Saturday, September 3, 2016

How to Tell if You're From a Small Town

J. Cole is a fairly famous rapper from Fayetteville, North Carolina.  I'm from a small town about 25 miles from Fayetteville.  It has recently come to my attention that J. Cole also thinks he is from a small town and it's kind of breaking my brain.  Earlier this week I listened to the live album Forest Hills Drive, recorded in Fayetteville.  After performing the song "St. Tropez" Mr. Cole explains that it's about coming from a small town and dreaming of more.  This is perplexing me because Fayetteville already has so much more than my town does, like twenty times the population for starters.  I love movies and comic books but there are no movie theaters or comic book stores in my town.  Fayetteville has more than one of both, which is why I drive for 45 minutes every other weekend or so to watch movies and buy comics.  Actually, my town does have two closed down movie theaters, neither of which has shown a movie to the public in over a decade or ever had more than two screens.  Fayetteville has a half dozen fully operational multiplexes, and a mall, and a good sized airport, and the single largest military base on the planet.  This is not a small town, it is a medium sized city.  In his defense, J. Cole is not alone in this delusion.  Taylor Swift also seems to think that she came from a small town, as evidenced by her 2010 song "Mean," in which she declares her intentions to move to a big city.  It could be from the point of view of a much younger Swift who lived in a small town in Pennsylvania, but it is more likely from the perspective of 2010 Swift who had lived in Nashville, one of America's most famous cities and headquarters to the massive country music industry, for the better part of a decade.  I worry that an epidemic is on its way that causes celebrities to be confused about the size of their hometowns so I've come up with a few guidelines to help keep things straight.

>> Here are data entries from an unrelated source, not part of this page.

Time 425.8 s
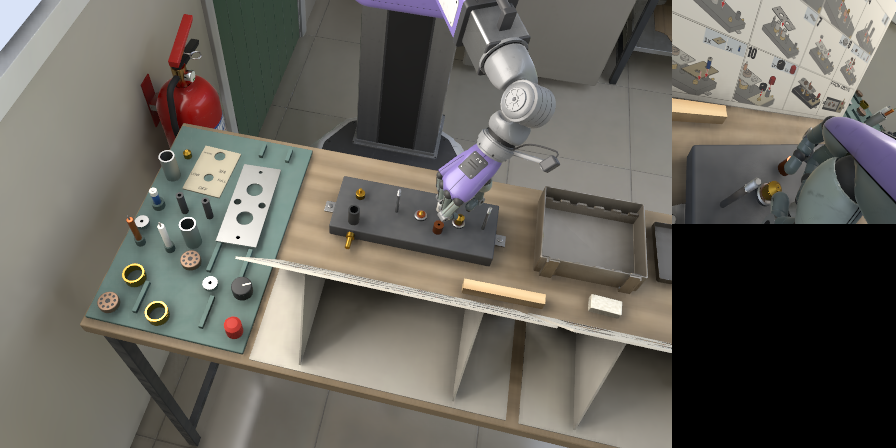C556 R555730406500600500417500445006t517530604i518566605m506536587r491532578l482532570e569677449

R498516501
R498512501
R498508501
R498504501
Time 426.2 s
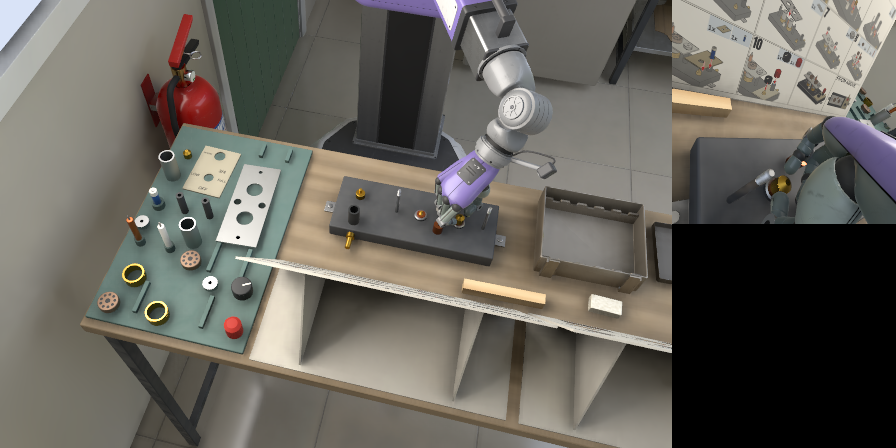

You have to leave the town on a regular basis to get the things you want


As previously mentioned, I drive 25 miles to Fayetteville a couple of times a month to enjoy the big city amenities denied to me in my actual small town.  I also work in another city smaller than Fayetteville.  Actually, most people I know have jobs outside of the town they live in.  Small town life is defined by a relative scarcity of resources.  On TV every hamlet has one of everything, but in my experience everything is a little more spread out.  You can get what you want but it's going to eat up some your precious time and gas money.  You can go to a city like Fayetteville that is lacking very little, or you can go to the movie theater in one town or the bowling alley in another or the shopping center in another.  In modern day America living in a small town means leaving it.


You can say "It's a small town you've probably never heard of" and be right


Small towns typically don't have much name recognition.  If a stranger from a distant part of the country is aware of your city and knows what state it's in you are not from a small town.  Nashville is a world famous city and bears a name synonymous with an entire genre of music.  Fayetteville is part of a triangle with North Carolina's capital Raleigh and another major city, Durham.  If someone knows Raleigh and Durham, there's a decent chance they know Fayetteville.  When TV personalities do local promos they say "What's up Raleigh-Durham-Fayetteville."  If Seth Meyers has frequently said the name of your city it is definitely a city.

It takes less than a minute to read the Wikipedia page


An extensive Wikipedia page means two things: there's a lot to know about the topic and someone(s) cared enough about it to put all that information in one place.  The bigger the city the bigger the Wikipedia page.  The page for Fayetteville is about five times the size of some nearby actual small towns.  Small towns are boring.  They don't have identities and there's nothing interesting about them.  Their only claim to fame is the two or three people who made it out and made it big, but usually not big enough for anyone to care about them, including the people in the town.  Fayetteville's "Notable People" section alone takes up almost as much space as my town's entire Wikipedia page.  That is not a small town.